If you still think cybercrime can’t target your small business, think again. In the past 12 months, 47% of small businesses have suffered at least one cyberattack, according to a survey by Hiscox. Of those, 44% suffered between two and four attacks in that time period.
Cyberattacks are more than just an inconvenience: Small businesses in the survey say the average incident cost them nearly $35,000. That’s not counting the additional fallout, such as losing customers, losing income and losing productivity while recovering from the attack.
Trends in cybercrime
Most (64%) companies are already using Internet of Things (IoT) devices in the workplace, according to a survey taken earlier this year, and an additional 20% plan to implement them within the next 12 months. Already, 61% of respondents have already suffered an IoT cybercrime incident.
Business email compromise (BEC) attacks are also getting more prevalent and more sophisticated. Over half of IT security decision-makers in a recent survey say targeted phishing attacks are the biggest threat they face. How does it work? Cybercriminals access an employee’s email—often a C-level executive. Posing as that person, they email other employees requesting sensitive information or directing a financial transaction to be made. Last year, a Form W-2 phishing scam targeting businesses tricked email recipients into sending Form W-2s to cybercriminals. Thousands of employees had their personal information compromised as a result.
Cyberattacks cost small businesses an average of $35k. Here’s how to spot – and fix – your weakest areas.
The weakest link
According to a 2018 Ponemon study, most data breaches are inside jobs. This doesn’t mean your employees are cybercrooks—most breaches result from negligence or carelessness. But while employees are your weakest link, they can also be your strongest defense. With proper training, they can become a “human firewall” protecting your business. Here’s what you need to do.
Create a cybersecurity policy and provide ongoing training
The FCC has resources to help small business owners develop cybersecurity policies. It’s also a good idea to have a third-party vendor conduct a security audit, make recommendations and provide ongoing cybersecurity training for your team and you (training should take place every six months). After training, conduct tests to see how employees respond.
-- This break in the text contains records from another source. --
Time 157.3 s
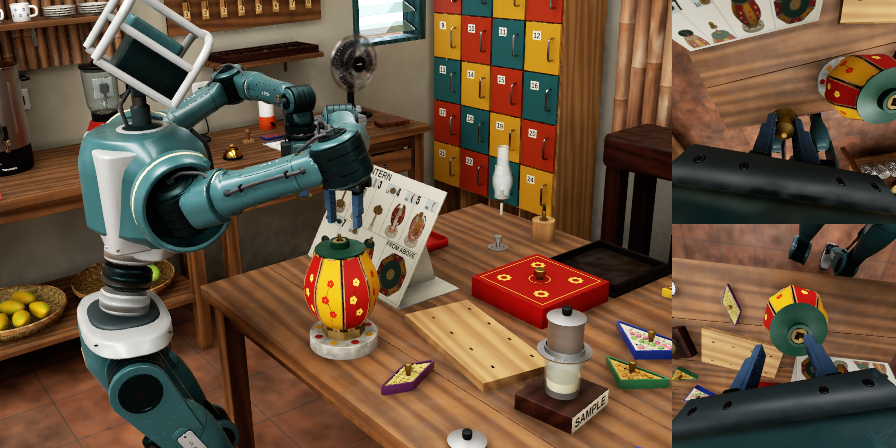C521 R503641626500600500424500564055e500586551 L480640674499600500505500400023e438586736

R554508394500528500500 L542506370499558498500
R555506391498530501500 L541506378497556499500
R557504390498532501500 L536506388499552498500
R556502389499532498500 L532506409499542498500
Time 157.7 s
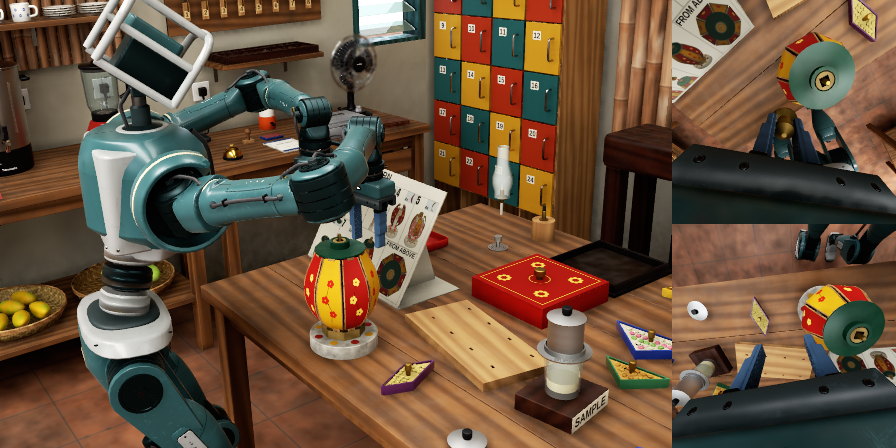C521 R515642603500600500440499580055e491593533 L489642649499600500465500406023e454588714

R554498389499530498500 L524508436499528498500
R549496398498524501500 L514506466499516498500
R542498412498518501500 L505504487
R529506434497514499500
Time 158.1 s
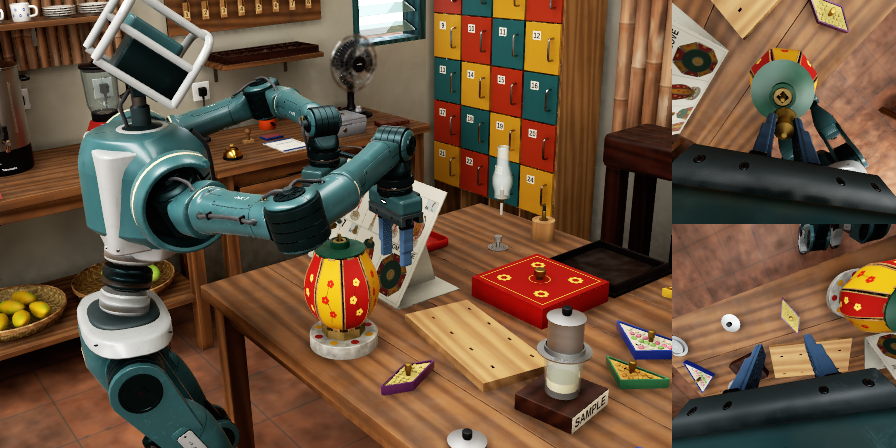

Require regular password updates. Using reputable password management software that automatically generates and stores strong passwords can simplify this. Remind employees never to share user accounts, share passwords or store passwords where they can easily be found.
Be careful in the cloud
Back up your data securely in case of a ransomware attack. But be sure your data’s protected in the cloud with Xerox® DocuShare Flex. This cloud-based app for companies with five or more employees manages your data securely. Control access to documents, use the Content Encryption feature, and set up automated data archiving and destruction.
Protect your printers
Network-connected printers can expose your business to hackers. Xerox multifunction printers (MFPs) with ConnectKey have automatic file encryption built in so your data is protected during transmission; they can also overwrite the data on the printer’s hard drive after printing. ConnectKey enabled printers feature whitelisting technology that protects against malware and alerts you if attempts are made to compromise printer security. You can even use a Xerox MFP’s password authorization feature to restrict unauthorized users from printing sensitive documents, and to password-protect scanned documents so only authorized users can access them.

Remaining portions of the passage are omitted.